Looking at it there's certainly evidence of elongated stars / transverse star trailing, suggesting tracking issues, BUT you said you had problems with the f4 and f5 and NOT the RC8, which brings that conclusion in to question. A number of things might be different: you mentioned suspecting the flattener, but perhaps there were also differences in how the mount handled these loads, long newtonians versus shorter RC8, a blip on one night using the other scopes, guiding on /off, who knows?

Some more info would help delve in to the issue:
1. Is the first image a FULL field of view? Any cropping and if so how much?
2. If it is FULL field, which scope was used?
3. Is the first image a single sub exposure?
4. What was the sub exposure duration of the first image?
5. Provide a higher resolution image.

You need to do some research to find out about the possibility of it relating to tracking. To potentially rule out tracking, using stellarium (or similar) go to that exact portion of the sky as your first image at the same date and time as the original exposure and set it to the same field of view and orientation. NOW ... index the time forward how ever many seconds you exposed for.
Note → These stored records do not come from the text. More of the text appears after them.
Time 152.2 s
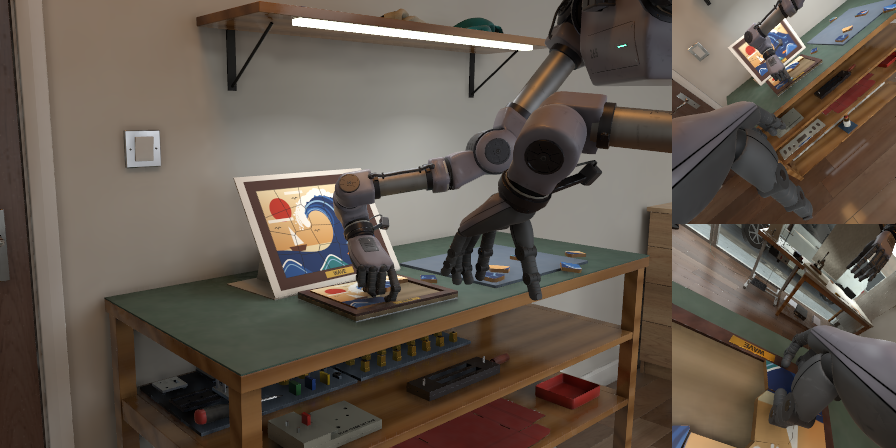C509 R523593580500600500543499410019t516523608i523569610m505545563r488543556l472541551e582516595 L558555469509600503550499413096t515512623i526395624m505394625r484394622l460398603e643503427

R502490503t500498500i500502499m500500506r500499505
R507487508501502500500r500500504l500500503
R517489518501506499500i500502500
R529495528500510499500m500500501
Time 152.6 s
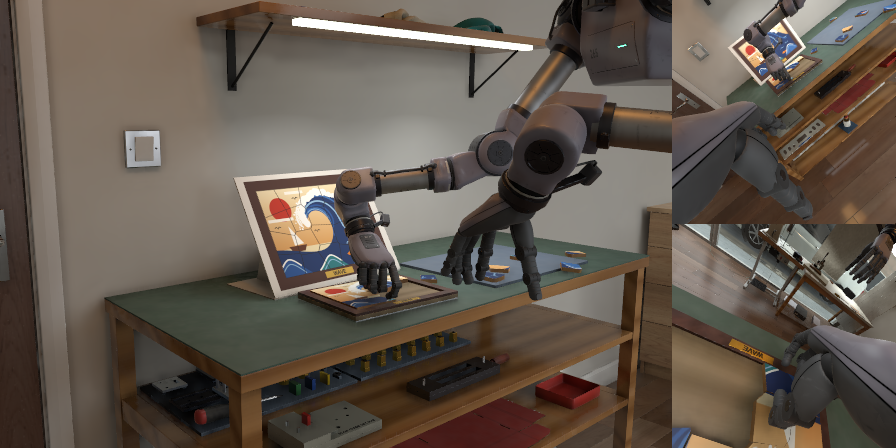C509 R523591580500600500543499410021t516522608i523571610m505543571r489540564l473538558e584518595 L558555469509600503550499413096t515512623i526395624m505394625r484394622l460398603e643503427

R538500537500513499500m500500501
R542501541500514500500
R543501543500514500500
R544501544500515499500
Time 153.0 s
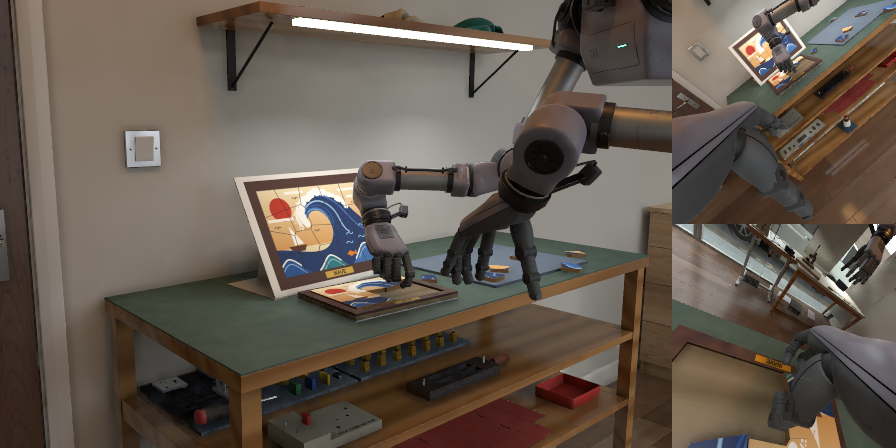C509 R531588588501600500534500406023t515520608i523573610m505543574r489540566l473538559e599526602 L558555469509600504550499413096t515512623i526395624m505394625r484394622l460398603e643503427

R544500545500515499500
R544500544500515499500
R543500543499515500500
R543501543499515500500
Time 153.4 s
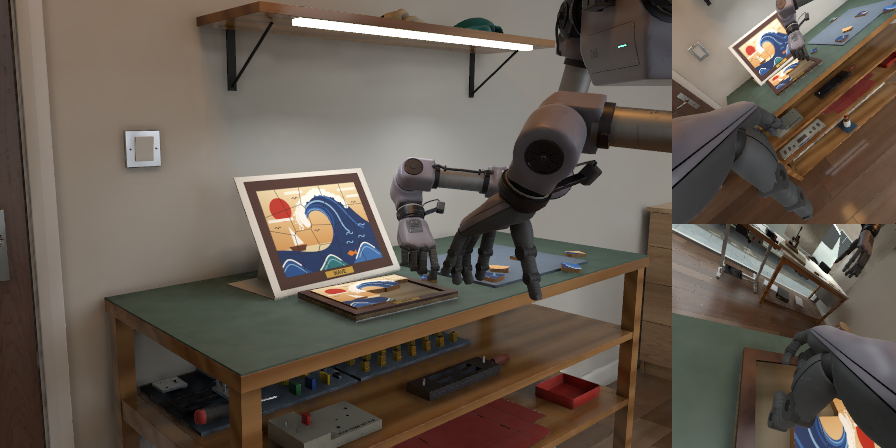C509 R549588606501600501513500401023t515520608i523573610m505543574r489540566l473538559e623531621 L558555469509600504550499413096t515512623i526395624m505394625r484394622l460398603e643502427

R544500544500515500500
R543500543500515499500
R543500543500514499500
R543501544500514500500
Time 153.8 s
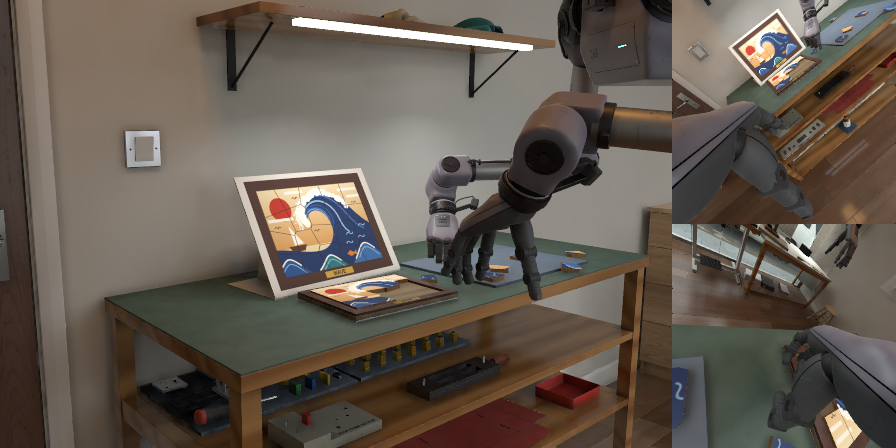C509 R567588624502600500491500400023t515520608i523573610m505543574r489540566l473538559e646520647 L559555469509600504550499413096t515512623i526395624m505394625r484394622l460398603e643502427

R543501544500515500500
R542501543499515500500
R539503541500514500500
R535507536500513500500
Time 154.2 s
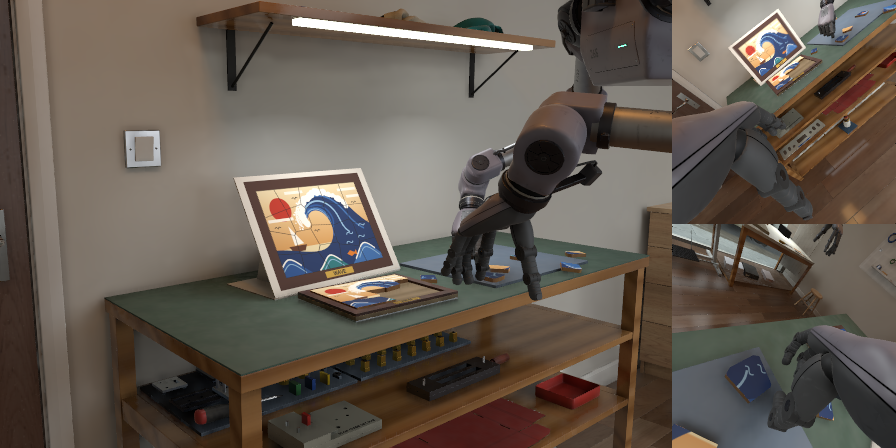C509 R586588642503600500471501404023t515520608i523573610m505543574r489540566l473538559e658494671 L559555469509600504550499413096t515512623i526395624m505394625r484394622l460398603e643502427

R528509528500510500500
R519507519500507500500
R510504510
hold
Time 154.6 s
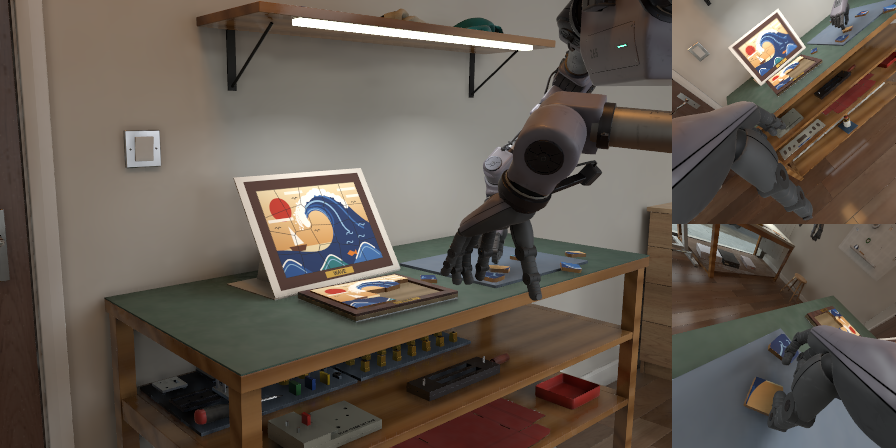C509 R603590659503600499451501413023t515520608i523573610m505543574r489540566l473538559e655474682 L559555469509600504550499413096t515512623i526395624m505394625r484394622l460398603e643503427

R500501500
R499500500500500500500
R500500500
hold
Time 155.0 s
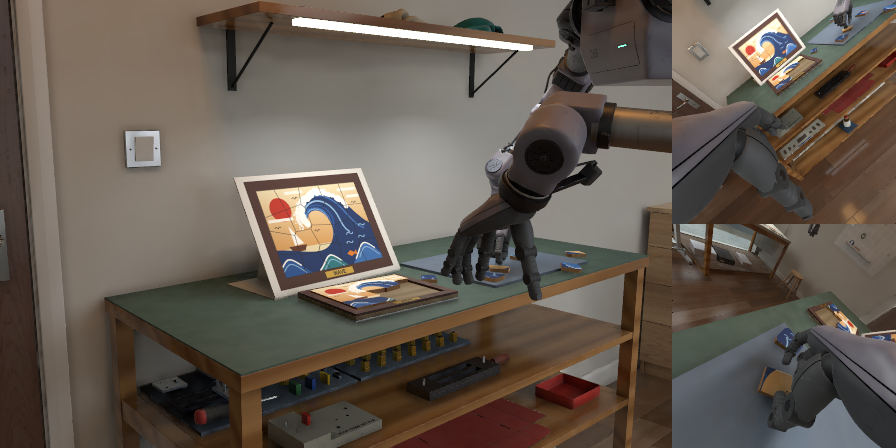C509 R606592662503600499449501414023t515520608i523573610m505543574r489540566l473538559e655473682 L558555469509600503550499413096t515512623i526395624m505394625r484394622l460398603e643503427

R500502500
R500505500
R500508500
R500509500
Is the change in star position equal to the length of the star trail in your image? Is the direction of your star movement as per your image. If it is you have part of the answer.

The RC8, with its longer focal length not exhibiting this trailing is a conundrum in terms of tracking being at fault and the answer may lie elsewhere, but at least you will have potentially ruled out one possibility.

PS... I take it only one mount was used in all 3 cases: f4, f5 and RC8. ???

Best
JA

Last edited by JA; 29-04-2024 at 02:13 PM.